Retailers essentially have two approaches:
- Red Ocean integrates retail media into the existing retail business. Media products are offered in supplier negotiations and are ultimately “a function of sales volume.” This approach favours retailers who already hold strong negotiating power.
- Blue Ocean treats retail media as an independent media business. Products are marketed to agencies and media decision-makers - independently of the retail business. “Then it’s Blue Ocean. Why? Because the retailer enters a new market segment they previously had no access to.”
The Truth Behind the Numbers: Nominal vs. Incremental ROAS.
A decisive factor in retail media’s success is measuring ad impact correctly. The industry is undergoing a paradigm shift:
Nominal ROAS (Return on Ad Spend) counts all purchases after an ad contact—including so-called “adjacent sets” (related products). This method inflates performance figures.
Incremental ROAS (I-ROAS) uses A/B tests to capture the true incremental value of advertising.
“We see a divergence by a factor of three between nominal performance and incremental performance.”
Loyalty Apps: The Key to Measurement and Customer Loyalty.

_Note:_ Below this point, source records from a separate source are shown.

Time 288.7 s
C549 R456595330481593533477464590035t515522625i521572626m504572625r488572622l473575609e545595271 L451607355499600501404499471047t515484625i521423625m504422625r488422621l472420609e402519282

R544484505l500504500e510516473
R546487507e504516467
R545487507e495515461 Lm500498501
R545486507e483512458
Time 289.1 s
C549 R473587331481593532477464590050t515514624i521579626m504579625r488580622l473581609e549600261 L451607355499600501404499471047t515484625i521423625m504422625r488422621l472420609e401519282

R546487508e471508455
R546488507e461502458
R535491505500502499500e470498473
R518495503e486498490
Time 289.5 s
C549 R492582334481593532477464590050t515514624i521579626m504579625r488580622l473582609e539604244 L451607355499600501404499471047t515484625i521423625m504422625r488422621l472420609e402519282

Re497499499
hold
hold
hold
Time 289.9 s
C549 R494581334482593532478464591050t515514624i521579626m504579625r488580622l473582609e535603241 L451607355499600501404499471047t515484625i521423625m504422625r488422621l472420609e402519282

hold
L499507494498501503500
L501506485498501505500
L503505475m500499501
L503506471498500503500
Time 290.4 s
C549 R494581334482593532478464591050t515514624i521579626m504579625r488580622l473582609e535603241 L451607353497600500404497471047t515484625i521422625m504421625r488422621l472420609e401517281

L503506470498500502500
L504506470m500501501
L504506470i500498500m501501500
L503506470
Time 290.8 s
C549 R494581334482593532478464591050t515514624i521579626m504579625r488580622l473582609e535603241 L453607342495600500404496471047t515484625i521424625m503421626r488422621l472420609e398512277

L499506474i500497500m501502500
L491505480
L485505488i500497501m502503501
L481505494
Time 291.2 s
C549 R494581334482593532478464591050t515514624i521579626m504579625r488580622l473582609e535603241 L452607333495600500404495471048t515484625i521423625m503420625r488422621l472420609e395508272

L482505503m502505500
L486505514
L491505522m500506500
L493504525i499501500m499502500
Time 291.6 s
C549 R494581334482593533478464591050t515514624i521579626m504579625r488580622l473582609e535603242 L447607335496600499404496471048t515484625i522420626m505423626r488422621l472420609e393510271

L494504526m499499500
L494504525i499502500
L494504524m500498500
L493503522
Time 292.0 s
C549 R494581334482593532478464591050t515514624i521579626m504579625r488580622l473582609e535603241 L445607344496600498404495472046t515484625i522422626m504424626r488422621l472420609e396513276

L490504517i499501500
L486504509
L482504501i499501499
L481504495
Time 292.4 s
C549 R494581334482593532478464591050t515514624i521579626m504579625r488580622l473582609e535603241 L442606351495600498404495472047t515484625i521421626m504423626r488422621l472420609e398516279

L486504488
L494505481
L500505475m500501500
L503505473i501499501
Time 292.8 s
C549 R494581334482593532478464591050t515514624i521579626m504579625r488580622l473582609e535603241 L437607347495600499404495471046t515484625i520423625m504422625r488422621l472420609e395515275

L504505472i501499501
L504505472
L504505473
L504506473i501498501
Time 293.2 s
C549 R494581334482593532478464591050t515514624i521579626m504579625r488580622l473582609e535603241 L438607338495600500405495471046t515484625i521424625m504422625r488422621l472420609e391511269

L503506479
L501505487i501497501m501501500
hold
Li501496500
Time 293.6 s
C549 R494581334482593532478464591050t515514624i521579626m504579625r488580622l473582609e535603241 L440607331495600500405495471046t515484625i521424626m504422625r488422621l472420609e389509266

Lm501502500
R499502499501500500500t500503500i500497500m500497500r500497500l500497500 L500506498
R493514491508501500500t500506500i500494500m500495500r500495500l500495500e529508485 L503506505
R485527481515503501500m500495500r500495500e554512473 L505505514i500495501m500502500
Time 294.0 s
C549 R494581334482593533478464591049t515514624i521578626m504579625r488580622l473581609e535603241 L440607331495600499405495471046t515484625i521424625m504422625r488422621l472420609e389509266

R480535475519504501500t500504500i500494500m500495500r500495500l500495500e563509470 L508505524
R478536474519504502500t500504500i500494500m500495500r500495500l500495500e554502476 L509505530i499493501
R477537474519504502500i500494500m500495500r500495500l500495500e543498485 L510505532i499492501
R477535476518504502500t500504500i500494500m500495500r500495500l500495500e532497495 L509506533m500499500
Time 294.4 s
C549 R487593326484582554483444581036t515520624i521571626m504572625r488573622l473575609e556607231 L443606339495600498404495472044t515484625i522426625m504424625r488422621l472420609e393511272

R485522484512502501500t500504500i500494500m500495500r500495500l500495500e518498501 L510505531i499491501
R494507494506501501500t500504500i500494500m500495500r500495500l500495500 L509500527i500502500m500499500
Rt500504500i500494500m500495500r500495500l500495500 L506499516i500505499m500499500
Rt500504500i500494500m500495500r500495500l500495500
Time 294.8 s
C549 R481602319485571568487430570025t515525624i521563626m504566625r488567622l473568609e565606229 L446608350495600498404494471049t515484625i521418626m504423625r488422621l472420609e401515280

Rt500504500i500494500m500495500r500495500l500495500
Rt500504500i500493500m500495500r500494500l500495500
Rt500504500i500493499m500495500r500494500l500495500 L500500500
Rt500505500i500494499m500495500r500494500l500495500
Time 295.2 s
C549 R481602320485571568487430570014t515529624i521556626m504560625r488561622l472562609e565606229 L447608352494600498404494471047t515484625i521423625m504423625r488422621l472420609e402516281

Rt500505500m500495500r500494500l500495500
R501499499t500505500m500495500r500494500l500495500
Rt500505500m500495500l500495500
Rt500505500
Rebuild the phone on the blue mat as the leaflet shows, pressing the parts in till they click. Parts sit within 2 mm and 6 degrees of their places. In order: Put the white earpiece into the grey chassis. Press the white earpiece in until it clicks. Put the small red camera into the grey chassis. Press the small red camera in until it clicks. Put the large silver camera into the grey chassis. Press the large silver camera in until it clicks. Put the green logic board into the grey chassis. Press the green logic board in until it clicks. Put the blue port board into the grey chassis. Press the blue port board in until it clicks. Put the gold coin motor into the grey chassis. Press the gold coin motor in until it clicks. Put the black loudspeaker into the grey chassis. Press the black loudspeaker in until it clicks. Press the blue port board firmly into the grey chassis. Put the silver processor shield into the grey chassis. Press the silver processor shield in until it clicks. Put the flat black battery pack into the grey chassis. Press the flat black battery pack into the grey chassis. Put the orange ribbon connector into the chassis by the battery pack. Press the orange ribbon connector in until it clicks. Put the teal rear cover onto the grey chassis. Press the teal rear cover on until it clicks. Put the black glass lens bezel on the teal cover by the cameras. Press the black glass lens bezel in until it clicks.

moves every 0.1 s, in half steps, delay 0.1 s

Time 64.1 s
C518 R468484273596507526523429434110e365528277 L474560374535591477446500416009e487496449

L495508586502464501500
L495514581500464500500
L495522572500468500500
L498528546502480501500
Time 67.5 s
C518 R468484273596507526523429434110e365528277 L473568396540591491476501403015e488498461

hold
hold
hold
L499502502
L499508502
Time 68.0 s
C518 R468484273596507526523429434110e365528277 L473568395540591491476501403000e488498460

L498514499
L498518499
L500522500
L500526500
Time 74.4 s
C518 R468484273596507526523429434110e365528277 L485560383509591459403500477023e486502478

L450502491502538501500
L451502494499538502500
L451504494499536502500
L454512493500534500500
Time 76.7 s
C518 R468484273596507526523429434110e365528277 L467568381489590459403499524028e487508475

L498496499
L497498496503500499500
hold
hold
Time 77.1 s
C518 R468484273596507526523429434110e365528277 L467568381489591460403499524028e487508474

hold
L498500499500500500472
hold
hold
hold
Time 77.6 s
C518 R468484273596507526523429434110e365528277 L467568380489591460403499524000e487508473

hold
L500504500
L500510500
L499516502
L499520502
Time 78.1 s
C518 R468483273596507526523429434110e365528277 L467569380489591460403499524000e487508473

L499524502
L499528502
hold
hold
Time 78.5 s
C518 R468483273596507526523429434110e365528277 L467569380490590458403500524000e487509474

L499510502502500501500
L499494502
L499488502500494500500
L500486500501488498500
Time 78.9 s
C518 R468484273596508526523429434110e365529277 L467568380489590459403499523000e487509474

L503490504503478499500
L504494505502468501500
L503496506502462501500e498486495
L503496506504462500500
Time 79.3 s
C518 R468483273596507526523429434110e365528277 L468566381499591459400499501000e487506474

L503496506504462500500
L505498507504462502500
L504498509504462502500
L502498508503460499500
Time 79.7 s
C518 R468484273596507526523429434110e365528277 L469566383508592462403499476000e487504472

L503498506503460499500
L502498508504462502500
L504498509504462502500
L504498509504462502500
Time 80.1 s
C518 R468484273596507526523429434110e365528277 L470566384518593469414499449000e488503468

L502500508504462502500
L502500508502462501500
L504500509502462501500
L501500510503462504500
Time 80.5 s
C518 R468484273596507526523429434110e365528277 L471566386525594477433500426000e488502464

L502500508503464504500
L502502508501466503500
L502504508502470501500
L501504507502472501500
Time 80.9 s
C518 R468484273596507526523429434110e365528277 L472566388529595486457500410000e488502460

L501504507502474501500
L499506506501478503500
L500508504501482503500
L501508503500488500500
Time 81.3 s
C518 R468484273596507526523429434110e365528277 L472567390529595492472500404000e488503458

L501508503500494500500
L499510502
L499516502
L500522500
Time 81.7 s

For the Schwarz Group (e.g., Lidl, Kaufland), loyalty apps are not just an additional advertising channel—they are the foundation of the retail media business. They enable:
- Measurement of ad impact across all digital channels
- Linking online advertising to in-store purchases
- Strengthening customer loyalty through personalised offers
„For me, the most important thing is that my media performance is measurable. We can measure all digital advertising“
says Robert Jozic, Executive Management at Schwarz Digital.
The Future: More Than Just Advertising.
Retail media is already evolving—beyond pure advertising. The future lies in three areas:
- Advertising: Classic advertising and insights
- Loyalty & Partnerships: Loyalty programmes and collaborations with non-endemic partners
- Media & Content: Entertainment and added value for customers
„In the future it won’t be just about commerce, and it won’t be just about advertising; it will also be about keeping customers happy in the long run with media and media content.”
Conclusion: Standardisation and Trust as Keys to Success.
Any retailer who wants to succeed in the media business must build trust. That starts with adherence to standards—from international industry standards to transparent measurement methods.
The crucial question for every retailer is not whether to enter retail media, but how: as an extension of the existing retail business, or as an independent media business with new target groups and budgets. The answer will make the difference between stagnation and growth.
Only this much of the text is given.